Austin Kite Fest Celebrates 90 Years

From 1929 to present, the festival is a constant in a changing city

Legend has it that on a particularly windy day in China, a farmer tied a string to his hat to keep it from blowing away while he worked. As the wind swept his hat off his head he guided it through the sky with its tether, and the very first kite was created.

Austin's first Kite Festival at Lamar Park in 1929 (Courtesy of ABC Kite Fest)

More than 7,000 miles away people gather each year at Austin's ABC Kite Fest to celebrate the flying marvels and bring the city together under a color-filled sky.

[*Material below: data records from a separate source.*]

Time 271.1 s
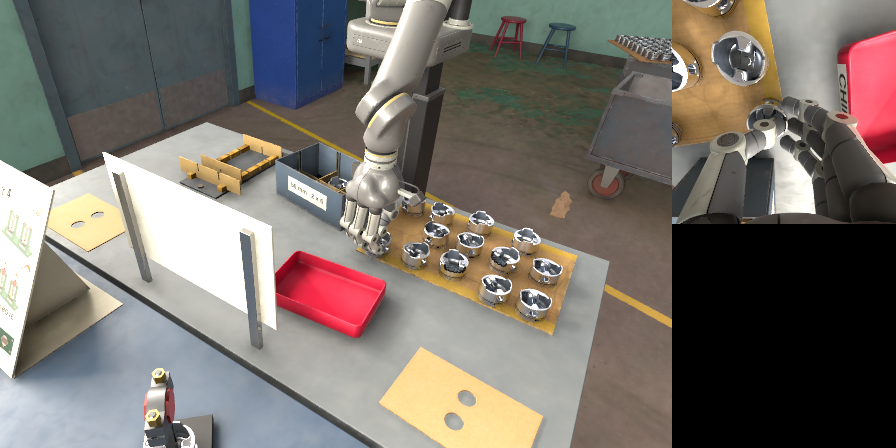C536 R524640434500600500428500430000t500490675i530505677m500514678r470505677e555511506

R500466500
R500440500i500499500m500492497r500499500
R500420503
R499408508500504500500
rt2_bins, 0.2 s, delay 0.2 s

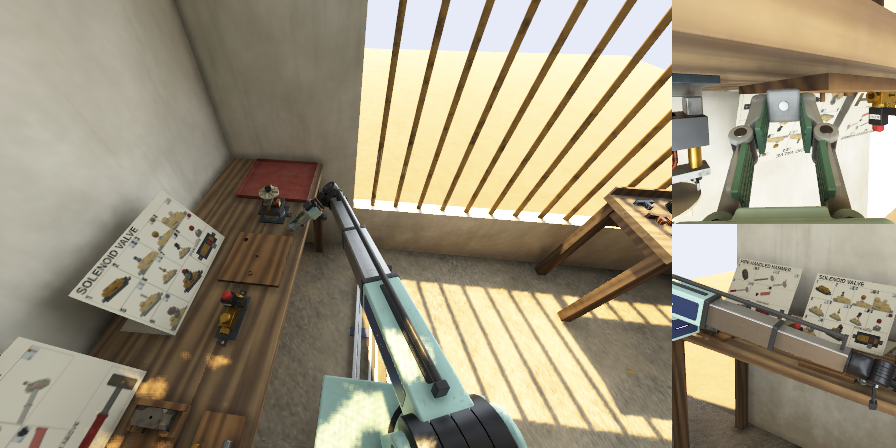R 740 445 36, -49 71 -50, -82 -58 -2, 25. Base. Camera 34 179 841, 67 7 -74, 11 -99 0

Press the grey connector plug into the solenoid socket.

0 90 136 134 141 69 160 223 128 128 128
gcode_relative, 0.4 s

The first recorded use of a kite dates back to 200 BCE when Chinese General Han Hsin of the Han Dynasty flew one over the gate surrounding an enemy’s city and used it to calculate the distance his militia would have to travel underground before they would successfully enter the city. Along with being used in war, kites have been on the forefront of scientific discoveries – helping the Wright Brothers learn aerodynamics on their journey to building a plane, serving as a crucial piece in Benjamin Franklin’s experiment with a key that established the relationship between electricity and lightning, and assisting 18th century astronomer Alexander Wilson on his investigation of the Earth’s atmosphere.

1929 article about the inaugural Kite Festival (Courtesy of ABC Kite Fest)

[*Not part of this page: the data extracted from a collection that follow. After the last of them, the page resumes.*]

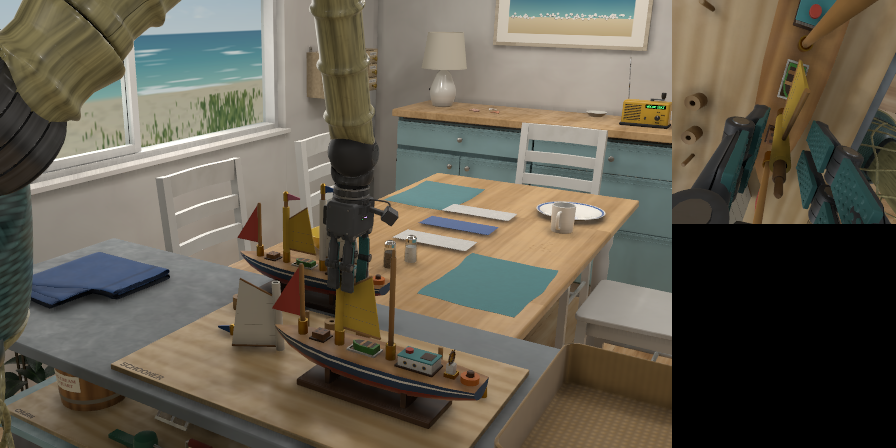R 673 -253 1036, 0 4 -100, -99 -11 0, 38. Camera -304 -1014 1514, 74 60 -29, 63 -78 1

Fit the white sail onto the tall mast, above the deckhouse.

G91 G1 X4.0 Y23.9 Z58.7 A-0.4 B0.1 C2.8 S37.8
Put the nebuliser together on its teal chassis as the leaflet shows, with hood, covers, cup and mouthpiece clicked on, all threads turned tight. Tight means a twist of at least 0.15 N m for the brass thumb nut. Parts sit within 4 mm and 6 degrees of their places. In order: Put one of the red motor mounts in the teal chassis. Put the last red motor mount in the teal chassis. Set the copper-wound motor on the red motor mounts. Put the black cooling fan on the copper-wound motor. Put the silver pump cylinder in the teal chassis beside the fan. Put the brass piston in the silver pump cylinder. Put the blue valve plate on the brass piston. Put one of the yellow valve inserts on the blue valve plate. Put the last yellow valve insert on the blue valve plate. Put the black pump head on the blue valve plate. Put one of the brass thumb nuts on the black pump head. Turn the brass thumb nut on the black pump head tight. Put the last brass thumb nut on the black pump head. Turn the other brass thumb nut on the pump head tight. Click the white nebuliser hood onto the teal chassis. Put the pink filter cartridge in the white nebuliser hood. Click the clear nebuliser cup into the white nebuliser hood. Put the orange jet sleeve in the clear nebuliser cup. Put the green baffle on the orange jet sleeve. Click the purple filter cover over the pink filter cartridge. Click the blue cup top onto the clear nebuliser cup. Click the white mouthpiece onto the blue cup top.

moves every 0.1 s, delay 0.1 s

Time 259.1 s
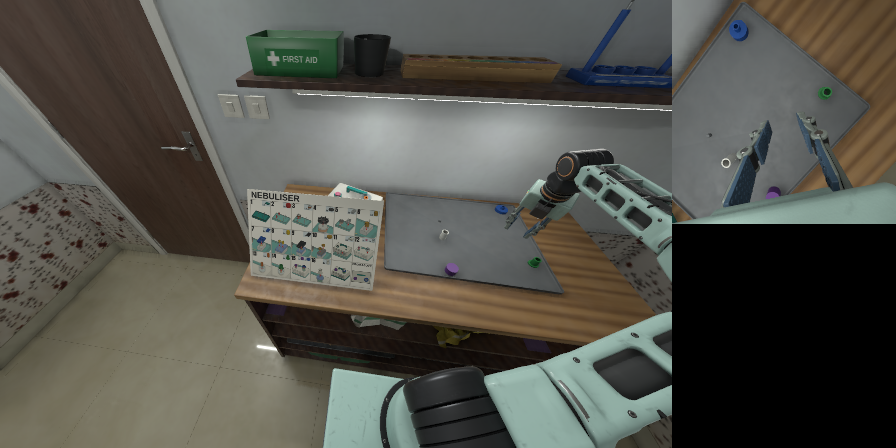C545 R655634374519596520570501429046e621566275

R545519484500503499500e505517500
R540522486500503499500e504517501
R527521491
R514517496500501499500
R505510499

Down in Austin, the original kite festival was created by national service organization Exchange Club in an attempt to inspire the local youth to get active and spend more time outside. Ever since Exchange Club’s establishment in 1917, local branches have appeared across the country, bringing service to their area, while focusing on the national goal of preventing child abuse.

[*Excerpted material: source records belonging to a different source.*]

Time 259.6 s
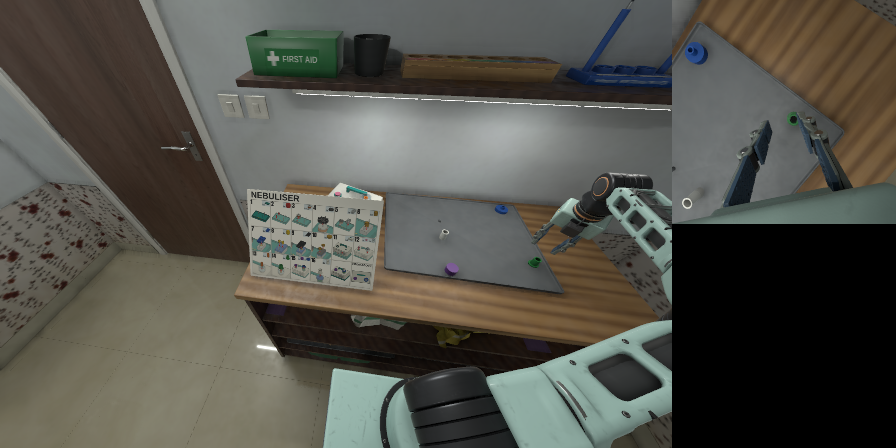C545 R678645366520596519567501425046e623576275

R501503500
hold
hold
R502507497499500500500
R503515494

In 1929, at the inaugural event that would eventually become a city staple, 2,000 people made their way to Lamar Park and let the wind raise their crafts to the sky.

Raising money for the Moss Pieratt Foundation, an organization that focuses on research on Sudden Unexplained Death in Childhood, and Communities in Schools of Central Texas, which focuses on making sure that at-risk kids complete and succeed within their educational experience, the ABC Kite Fest offers Austin more than just a good time and a colorful skyline.

Originally, the festival was produced by just Austin’s Exchange Club branch and the handful of spunky volunteers organized and ran every aspect of it. Over time, as it continued to grow, it became more and more difficult for the group to wrangle the necessary sponsors and resources to put it together and have remaining money to donate.

Then, in 2010, as the festival was on the verge of being disbanded, ABC Home and Commercial Services swooped in. In partnership with the Exchange Club, they created the Friends of the ABC Kite Fest, a nonprofit organization with a contract that ensures that the annual celebration will be around for at least the next 50 years.  

“This event deserved professional management and it deserved to reach out and be what it could be. At that point, it was beyond the Exchange Club’s ability to keep going with it,” says Dorsey Twidwell, former Exchange Club president.

Within the niche of serious fliers, Austin’s celebration of the sails is considered one of the most important events of the year. People travel from across the world with their intricate handmade fliers made of a myriad of materials, including paper and nylon, that often take over 10 months to craft.

One mother of a kite at last year's festival (Courtesy of ABC Kite Fest)

However, just because it’s attended by experienced fliers doesn’t mean there’s not space for novices. The more well-versed pilots have their own dedicated space, while amateurs can set up shop anywhere on the grounds of Zilker.

“We have the contest field fenced off and a place fenced off for the experienced kite fliers for safety reasons; it really is an incredible thing to see,” Twidwell says.

Both Twidwell and Bobby Jenkins, the owner of ABC Home and Commercial Services, are excited for the potential growth of the festival, as it adapts to meet the needs of an ever-changing community. Despite any possible changes in the future, one thing will remain the same, the focus is on Austin.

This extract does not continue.